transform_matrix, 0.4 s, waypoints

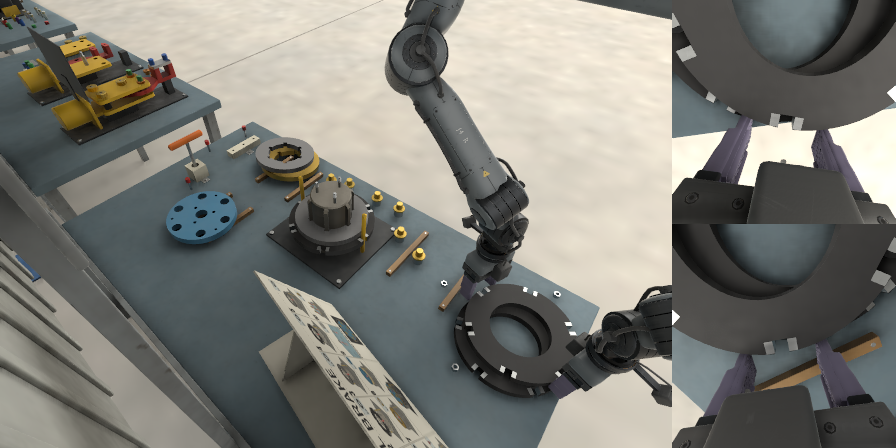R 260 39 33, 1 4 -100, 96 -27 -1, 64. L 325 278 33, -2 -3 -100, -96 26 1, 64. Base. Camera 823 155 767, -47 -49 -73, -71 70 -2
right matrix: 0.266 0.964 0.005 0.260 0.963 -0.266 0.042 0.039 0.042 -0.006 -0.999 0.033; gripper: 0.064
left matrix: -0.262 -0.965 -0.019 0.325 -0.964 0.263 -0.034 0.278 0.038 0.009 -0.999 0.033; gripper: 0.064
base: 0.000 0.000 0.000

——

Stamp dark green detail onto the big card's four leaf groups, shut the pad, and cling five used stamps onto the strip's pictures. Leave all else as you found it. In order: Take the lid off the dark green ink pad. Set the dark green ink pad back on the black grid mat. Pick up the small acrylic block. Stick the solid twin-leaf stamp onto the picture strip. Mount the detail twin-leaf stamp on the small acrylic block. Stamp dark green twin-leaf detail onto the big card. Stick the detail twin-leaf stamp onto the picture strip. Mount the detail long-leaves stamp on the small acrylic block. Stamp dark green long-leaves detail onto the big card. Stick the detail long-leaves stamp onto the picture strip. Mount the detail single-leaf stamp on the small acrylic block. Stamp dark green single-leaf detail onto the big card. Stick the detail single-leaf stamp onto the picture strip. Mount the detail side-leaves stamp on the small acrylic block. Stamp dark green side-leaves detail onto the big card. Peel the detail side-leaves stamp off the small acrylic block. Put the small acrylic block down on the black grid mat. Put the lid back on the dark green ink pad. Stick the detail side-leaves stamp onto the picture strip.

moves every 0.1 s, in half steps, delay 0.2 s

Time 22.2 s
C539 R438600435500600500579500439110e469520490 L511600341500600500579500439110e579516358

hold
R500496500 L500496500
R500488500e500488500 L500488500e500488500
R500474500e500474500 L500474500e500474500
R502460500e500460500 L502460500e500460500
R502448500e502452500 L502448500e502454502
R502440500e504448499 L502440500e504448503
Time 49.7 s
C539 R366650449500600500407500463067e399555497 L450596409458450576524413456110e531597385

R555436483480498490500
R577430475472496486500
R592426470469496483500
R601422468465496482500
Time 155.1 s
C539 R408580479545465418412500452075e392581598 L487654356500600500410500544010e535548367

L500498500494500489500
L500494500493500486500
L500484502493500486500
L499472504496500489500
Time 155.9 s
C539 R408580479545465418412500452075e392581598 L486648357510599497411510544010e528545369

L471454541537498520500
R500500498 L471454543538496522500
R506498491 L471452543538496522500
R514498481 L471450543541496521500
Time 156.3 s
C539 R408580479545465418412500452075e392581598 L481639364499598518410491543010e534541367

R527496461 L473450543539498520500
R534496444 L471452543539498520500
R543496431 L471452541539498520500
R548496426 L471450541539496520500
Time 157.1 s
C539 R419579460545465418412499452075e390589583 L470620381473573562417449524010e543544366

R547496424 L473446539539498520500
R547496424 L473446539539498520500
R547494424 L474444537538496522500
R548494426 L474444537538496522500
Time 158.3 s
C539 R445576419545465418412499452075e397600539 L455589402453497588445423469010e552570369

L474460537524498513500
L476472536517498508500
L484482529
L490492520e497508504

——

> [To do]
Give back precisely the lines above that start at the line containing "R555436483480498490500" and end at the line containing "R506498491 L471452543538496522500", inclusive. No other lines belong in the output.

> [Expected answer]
R555436483480498490500
R577430475472496486500
R592426470469496483500
R601422468465496482500
Time 155.1 s
C539 R408580479545465418412500452075e392581598 L487654356500600500410500544010e535548367

L500498500494500489500
L500494500493500486500
L500484502493500486500
L499472504496500489500
Time 155.9 s
C539 R408580479545465418412500452075e392581598 L486648357510599497411510544010e528545369

L471454541537498520500
R500500498 L471454543538496522500
R506498491 L471452543538496522500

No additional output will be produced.